SparkSQL As Spark A member of the ecology continues to develop , And no longer limited by Hive, Just compatible Hive;
Hive on Spark It's a Hive Development plan of , The plan will Spark As Hive One of the underlying engines , That is to say say ,Hive Will no longer be limited to one engine , May adopt Map-Reduce、Tez、Spark Equal engine .

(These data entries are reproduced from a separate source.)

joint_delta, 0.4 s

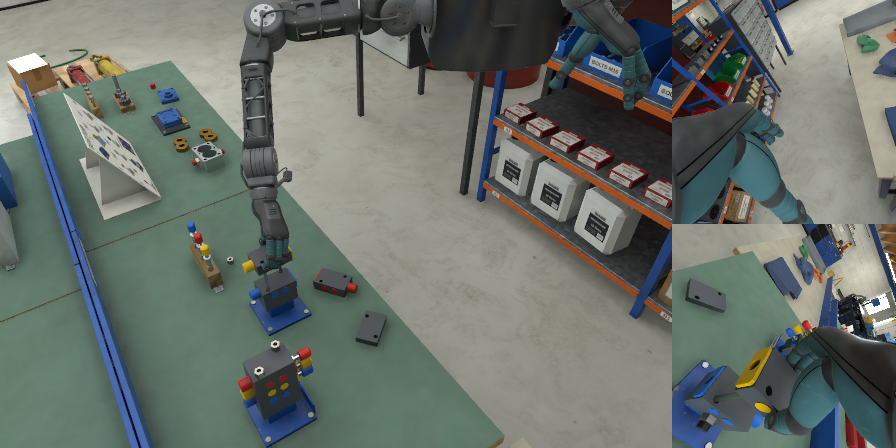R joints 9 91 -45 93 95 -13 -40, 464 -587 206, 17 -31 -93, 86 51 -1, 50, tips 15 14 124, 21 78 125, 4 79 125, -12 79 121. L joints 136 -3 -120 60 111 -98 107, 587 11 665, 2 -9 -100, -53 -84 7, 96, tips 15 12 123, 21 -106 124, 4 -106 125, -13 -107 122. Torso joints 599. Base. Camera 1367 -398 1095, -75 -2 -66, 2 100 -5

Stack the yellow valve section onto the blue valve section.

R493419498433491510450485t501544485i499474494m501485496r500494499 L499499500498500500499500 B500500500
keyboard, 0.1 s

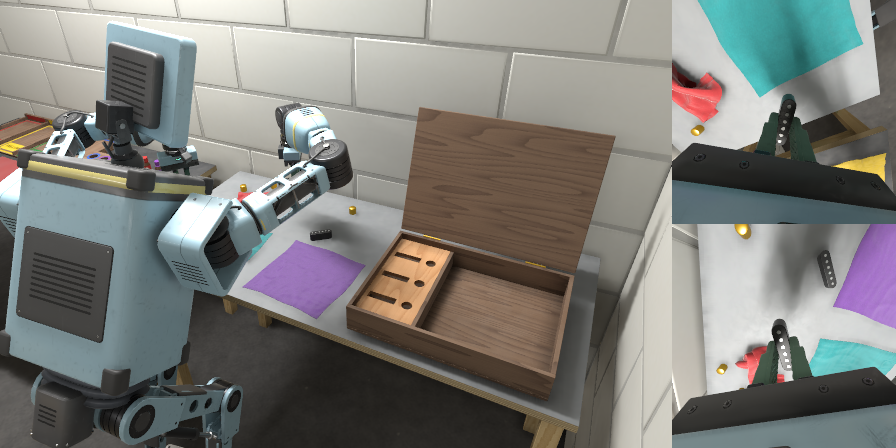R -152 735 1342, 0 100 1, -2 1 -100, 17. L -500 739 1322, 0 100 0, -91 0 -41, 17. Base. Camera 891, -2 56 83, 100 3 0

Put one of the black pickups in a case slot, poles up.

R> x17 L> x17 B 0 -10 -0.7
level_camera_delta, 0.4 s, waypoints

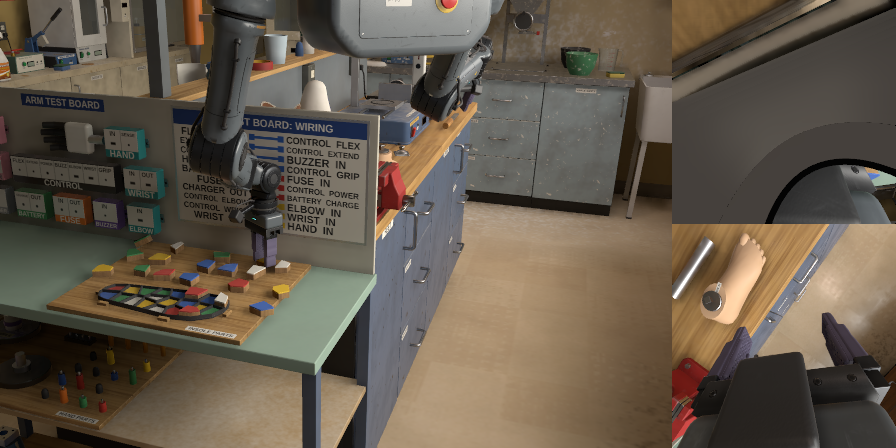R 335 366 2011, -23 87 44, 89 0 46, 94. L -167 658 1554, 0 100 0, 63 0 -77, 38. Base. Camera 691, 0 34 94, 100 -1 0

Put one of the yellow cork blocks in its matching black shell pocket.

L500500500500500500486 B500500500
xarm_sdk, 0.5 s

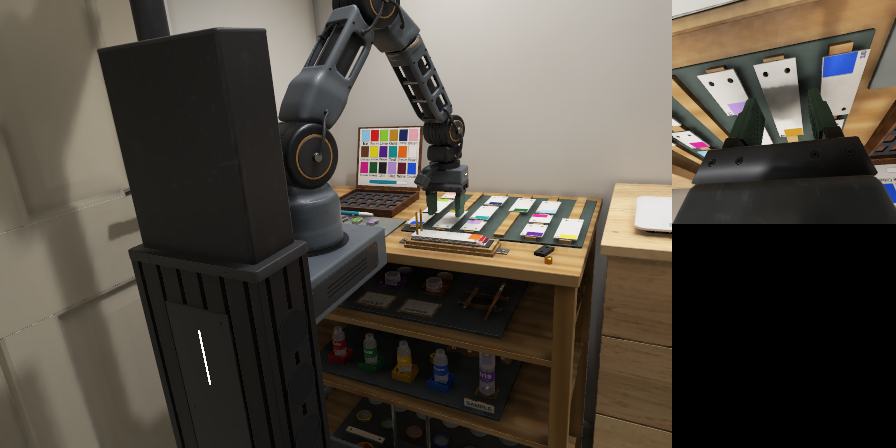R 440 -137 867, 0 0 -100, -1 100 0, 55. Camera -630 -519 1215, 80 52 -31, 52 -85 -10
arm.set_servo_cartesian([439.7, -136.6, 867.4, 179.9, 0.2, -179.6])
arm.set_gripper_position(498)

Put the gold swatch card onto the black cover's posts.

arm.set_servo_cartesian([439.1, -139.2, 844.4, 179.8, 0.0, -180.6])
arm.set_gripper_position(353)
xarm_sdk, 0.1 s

For developers ,SparkSQL Sure simplify RDD Development of , Improve development efficiency , And the execution efficiency is very fast , So in practice , Basically SparkSQL.Spark SQL In order to simplify the RDD Development of , Improve development efficiency , Provides 2 Programming abstractions , similar Spark Core Medium RDD

DataFrame
DataSet

1.3 SparkSQL characteristic

1.3.1 Easy integration

Seamless integration SQL Query and Spark Programming

1.3.2 Unified data access

Connect different data sources in the same way

1.3.3 compatible Hive

Run directly on the existing warehouse SQL perhaps HiveQL

1.3.4 Standard data connection

adopt JDBC perhaps ODBC To connect

1.4 DataFrame

stay Spark in ,DataFrame Is a kind of RDD Based on distributed data sets , Similar to two-dimensional tables in traditional databases .

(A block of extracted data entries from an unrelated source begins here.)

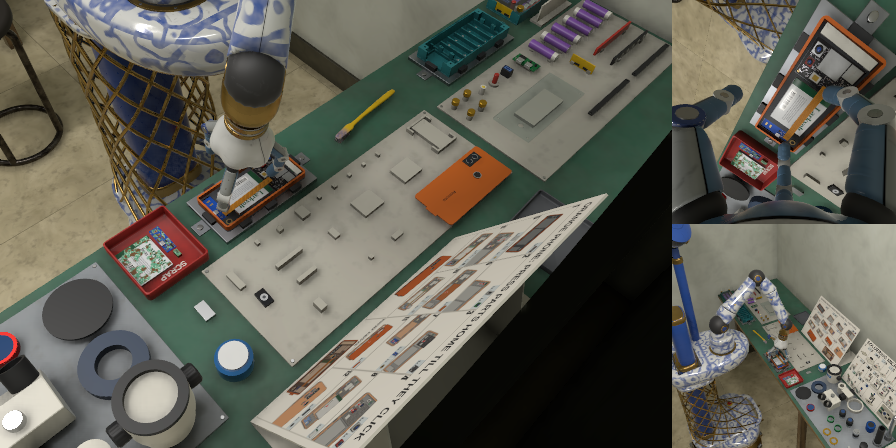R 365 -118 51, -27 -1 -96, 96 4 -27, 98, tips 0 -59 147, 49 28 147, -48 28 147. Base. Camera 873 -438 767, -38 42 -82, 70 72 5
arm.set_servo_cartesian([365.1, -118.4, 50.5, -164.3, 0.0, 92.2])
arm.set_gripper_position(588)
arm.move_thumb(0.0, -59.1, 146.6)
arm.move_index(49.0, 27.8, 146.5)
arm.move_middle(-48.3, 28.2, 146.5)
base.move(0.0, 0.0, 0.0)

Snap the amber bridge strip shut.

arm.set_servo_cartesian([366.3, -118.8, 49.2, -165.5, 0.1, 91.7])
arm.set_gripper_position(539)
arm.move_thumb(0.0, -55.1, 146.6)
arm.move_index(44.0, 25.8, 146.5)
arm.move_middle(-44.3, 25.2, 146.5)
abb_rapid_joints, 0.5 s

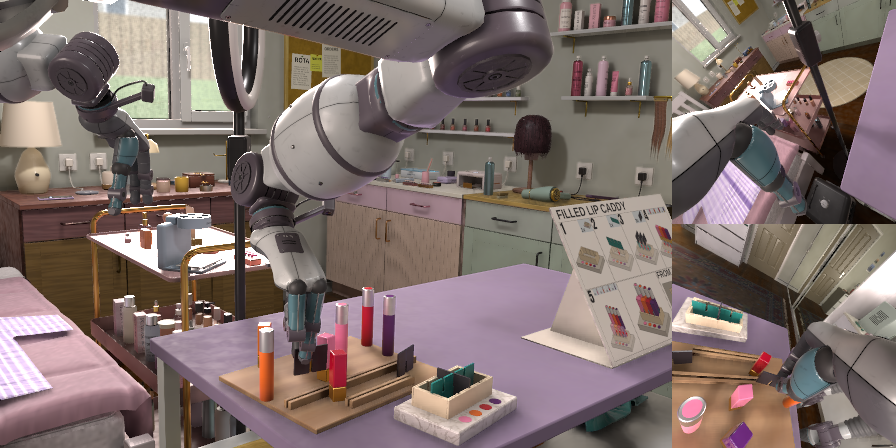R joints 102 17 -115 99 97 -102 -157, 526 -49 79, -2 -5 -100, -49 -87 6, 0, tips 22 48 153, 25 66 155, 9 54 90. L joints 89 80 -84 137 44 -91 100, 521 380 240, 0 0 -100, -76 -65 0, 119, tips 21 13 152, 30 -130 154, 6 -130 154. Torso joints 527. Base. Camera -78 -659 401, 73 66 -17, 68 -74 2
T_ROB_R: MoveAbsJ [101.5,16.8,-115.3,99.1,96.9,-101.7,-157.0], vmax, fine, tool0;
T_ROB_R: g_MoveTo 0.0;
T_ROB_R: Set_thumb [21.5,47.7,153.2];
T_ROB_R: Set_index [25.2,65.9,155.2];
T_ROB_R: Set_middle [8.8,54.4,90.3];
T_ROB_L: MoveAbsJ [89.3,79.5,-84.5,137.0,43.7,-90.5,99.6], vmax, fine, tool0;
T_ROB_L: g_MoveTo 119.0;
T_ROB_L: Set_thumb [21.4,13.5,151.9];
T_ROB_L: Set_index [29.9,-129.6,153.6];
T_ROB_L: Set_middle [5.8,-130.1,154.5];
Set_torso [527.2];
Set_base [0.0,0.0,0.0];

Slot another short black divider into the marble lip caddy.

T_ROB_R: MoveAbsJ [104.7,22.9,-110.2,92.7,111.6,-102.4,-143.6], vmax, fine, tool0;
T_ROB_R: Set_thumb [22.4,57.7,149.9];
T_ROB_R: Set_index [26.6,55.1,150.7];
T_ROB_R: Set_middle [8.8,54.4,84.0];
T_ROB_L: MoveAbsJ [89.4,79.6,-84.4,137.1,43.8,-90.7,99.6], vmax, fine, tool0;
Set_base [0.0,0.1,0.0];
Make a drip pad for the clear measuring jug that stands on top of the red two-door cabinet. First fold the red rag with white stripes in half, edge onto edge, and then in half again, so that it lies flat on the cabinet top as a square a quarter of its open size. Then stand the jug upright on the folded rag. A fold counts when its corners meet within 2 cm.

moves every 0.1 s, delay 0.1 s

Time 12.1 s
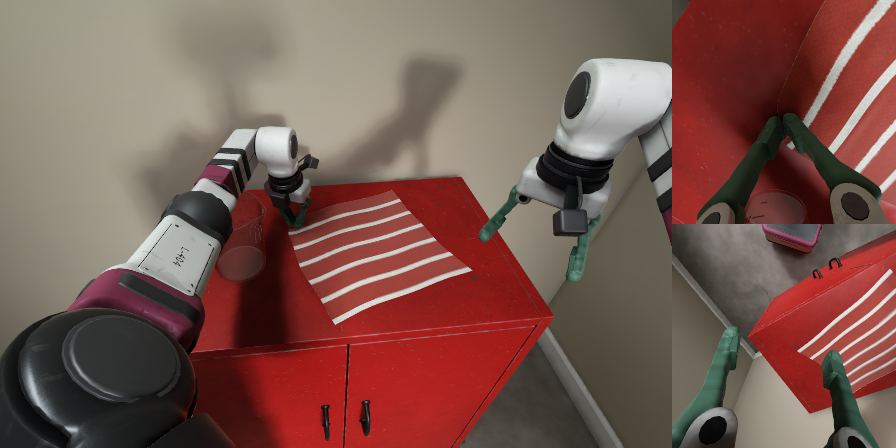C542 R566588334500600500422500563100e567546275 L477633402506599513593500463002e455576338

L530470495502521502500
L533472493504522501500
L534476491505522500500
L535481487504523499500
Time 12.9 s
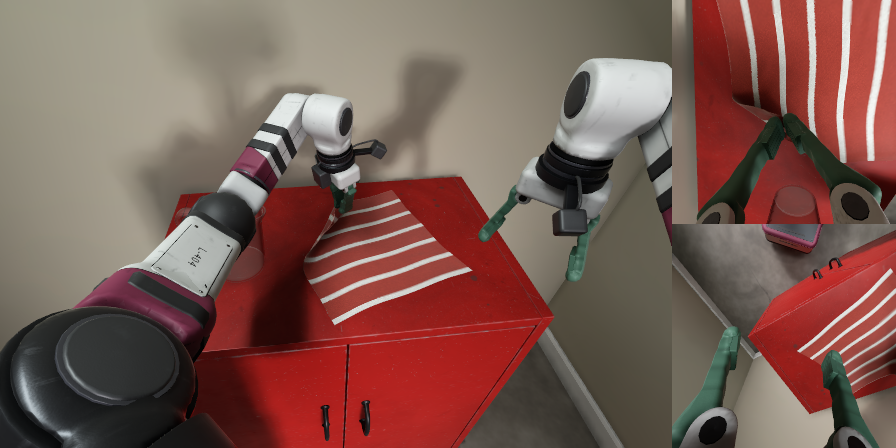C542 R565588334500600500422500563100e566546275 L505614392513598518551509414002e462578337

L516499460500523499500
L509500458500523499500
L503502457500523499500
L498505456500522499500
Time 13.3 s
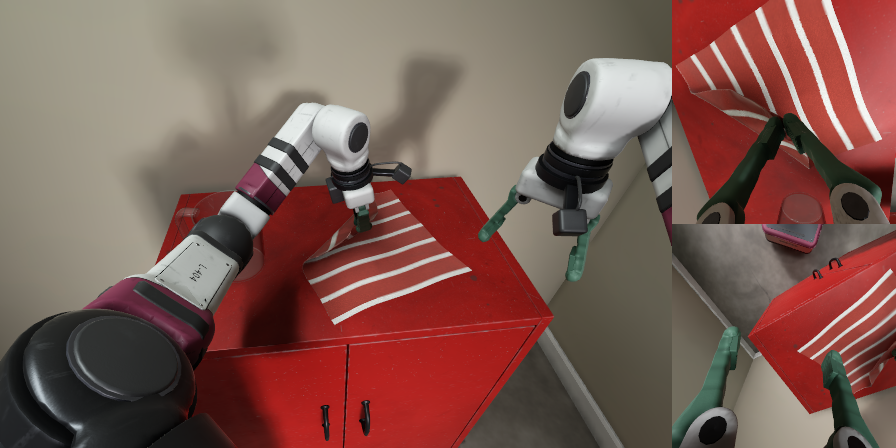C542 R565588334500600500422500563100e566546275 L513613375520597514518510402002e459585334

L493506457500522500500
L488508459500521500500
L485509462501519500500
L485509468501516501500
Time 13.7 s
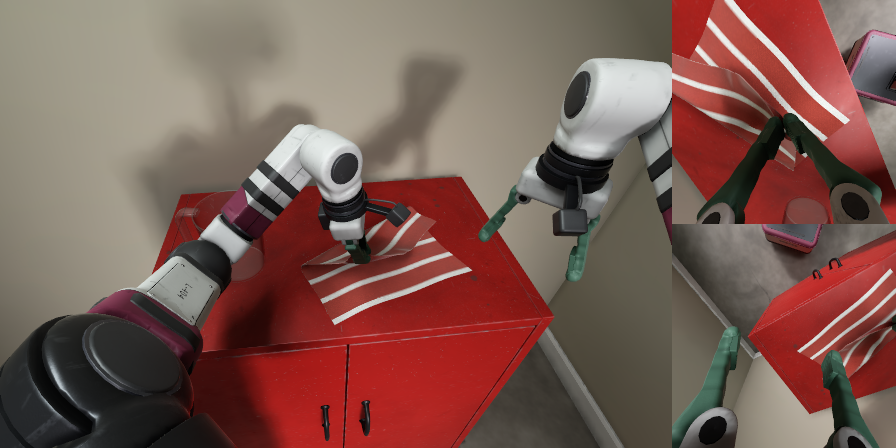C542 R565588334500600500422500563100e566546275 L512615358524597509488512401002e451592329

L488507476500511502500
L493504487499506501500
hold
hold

DataFrame And RDD The main difference ：

The former has a schema Meta information , namely DataFrame Each column of the represented two-dimensional table dataset has a name and type . This makes Spark SQL To gain insight into more structures Information , So as to hide in DataFrame The data source behind it and its effect on DataFrame The above transformation has been optimized , Finally, it achieves the goal of greatly improving the efficiency of runtime .
RDD, Because there is no way to know the specific internal structure of the data elements stored ,Spark Core Only in stage The level is simple 、 General pipeline optimization .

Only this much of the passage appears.